PTP are the only effective method to decrease antibody titers after ABOi LDLT . In two cases we were able to save patient and graft with 11 or 12 PTP. Despite reinforced PTP twice a day, patient 4 suffered from hepatic necrosis and died.
Sanchez -Urdazpal et al.  reported in 1993 that biliary complication and rejection in deceased patients with ABOi LDLT was much higher than in deceased patients with ABOc LT. Biliary complications were developed by 54-82% of the ABOi allograft recipients compared to 6% in ABO matched allografts. Hepatic artery thrombosis occurred in 24% of ABOi allografts [3,28]. The meta-analysis of Wu et al.  in 2011 showed the total complication incidence and acute rejection incidence to be higher after ABOi LDLT than after ABOc LT. Lee at al.  performed ABOi LDLT with a protocol of plasmapheresis, IVIG, and quadruple immunosuppressive therapy (basiliximab, tacrolimus, mycophenolate mofetil, steroids). The authors reported that 5.6% of the patients developed complications like diffuse intrahepatic biliary strictures (DIHBS) which occurred 2.1-5.2 months post-transplant. The overall biliary complications may be related to direct immunological mechanisms such as bile duct epithelium expressing A and B blood group antigens [6,7]. Song et al.  also reported a higher incidence of biliary strictures in ABOi LDLT due to DIHBS than in ABOc transplantations. These strictures affected the overall survival significantly.
Living donation provides a curative treatment option for patients with HCC cirrhosis, particularly if a patient is not offered a donor organ by Eurotransplant.

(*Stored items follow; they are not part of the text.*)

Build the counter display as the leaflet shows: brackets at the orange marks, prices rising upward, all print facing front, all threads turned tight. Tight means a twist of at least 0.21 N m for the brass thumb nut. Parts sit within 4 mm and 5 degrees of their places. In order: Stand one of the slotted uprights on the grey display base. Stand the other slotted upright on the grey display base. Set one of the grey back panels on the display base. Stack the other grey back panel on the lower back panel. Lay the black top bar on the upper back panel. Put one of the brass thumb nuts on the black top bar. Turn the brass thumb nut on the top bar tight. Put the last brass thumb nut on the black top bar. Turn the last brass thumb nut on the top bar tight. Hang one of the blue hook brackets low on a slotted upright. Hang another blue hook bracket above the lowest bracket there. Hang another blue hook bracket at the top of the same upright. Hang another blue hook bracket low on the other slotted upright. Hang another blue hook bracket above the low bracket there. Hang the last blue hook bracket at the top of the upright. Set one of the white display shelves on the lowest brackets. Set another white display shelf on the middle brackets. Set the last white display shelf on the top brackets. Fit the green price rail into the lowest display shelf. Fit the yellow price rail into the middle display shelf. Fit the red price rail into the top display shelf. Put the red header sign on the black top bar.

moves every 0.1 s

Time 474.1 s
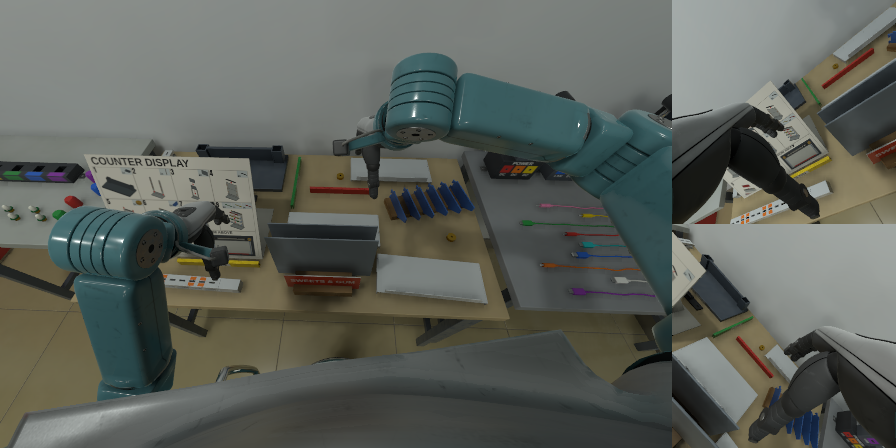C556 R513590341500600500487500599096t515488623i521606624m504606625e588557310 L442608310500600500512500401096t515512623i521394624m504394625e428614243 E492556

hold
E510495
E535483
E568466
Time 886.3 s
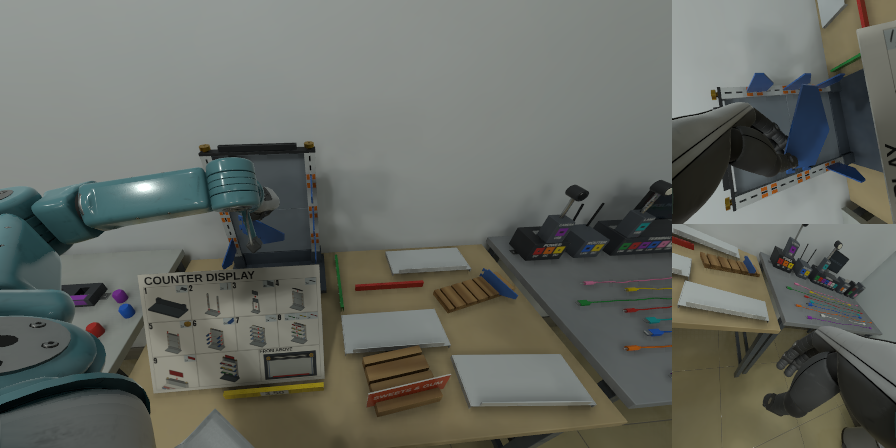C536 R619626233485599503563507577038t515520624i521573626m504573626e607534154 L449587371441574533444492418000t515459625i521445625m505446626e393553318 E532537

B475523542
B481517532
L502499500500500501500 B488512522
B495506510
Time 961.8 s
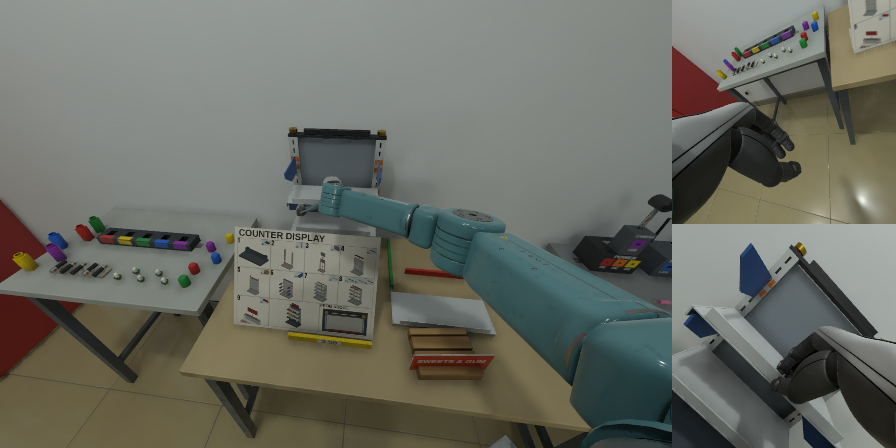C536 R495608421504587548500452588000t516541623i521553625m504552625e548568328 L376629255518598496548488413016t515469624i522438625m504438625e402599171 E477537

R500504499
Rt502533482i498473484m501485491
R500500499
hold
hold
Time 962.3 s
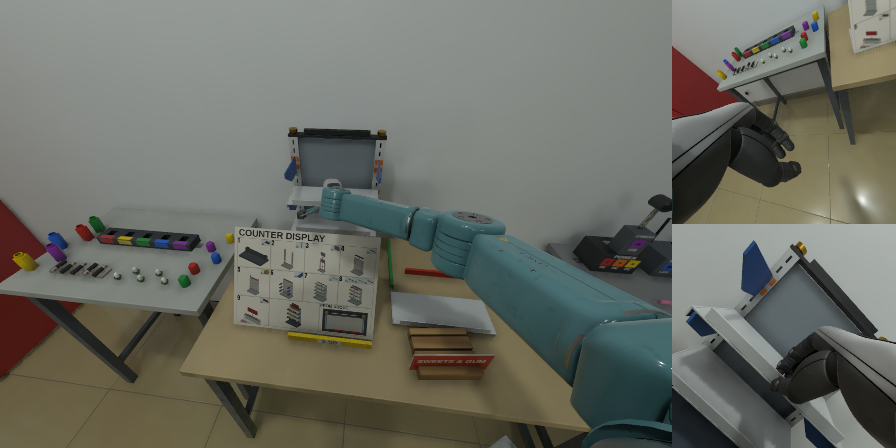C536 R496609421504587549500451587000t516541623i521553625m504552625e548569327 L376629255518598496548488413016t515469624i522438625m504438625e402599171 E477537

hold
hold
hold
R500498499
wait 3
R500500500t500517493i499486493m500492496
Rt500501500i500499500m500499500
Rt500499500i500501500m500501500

This can be due to low labMELD or a tumor burden above the Milan criteria, even if it has benign tumor biology. There are only a few reports on successful ABOi LDLT for patients with HCCs outside Milan criteria . Because of a high early recurrence rate of 57% in the first year after ABOi LDLT, Lee et al.  recommended not to treat HCC patients with ABOi LDLT. In our series, we transplanted 4 HCC patients (1 outside, 3 inside Milan criteria). The ‘outside’ patient developed pulmonary metastases within 1 year after ABOi LDLT.
Anti-CD20 treatment is a known option and possibly influences antibody rebound after transplantation. ABOi LDLT without anti-CD20 administration is possible as well, if the primary disease's escalation or severe side effects are feared. In our facility, we have combined PTP and quadruple drug immunosuppression. However, 5 of 6 patients are still in hold of their first transplanted organ after 3 years.
In this study, patients with HCC and a TRR below TI were at high risk for arterial thrombosis and graft loss. These patients should be cancelled for further scheduling.
It remains questionable how transplant risks for HCC patients are to be lowered and how immunosuppression and PTP can be adjusted to overcome the strong rebound prior to transplantation.
The authors declare no conflict of interest.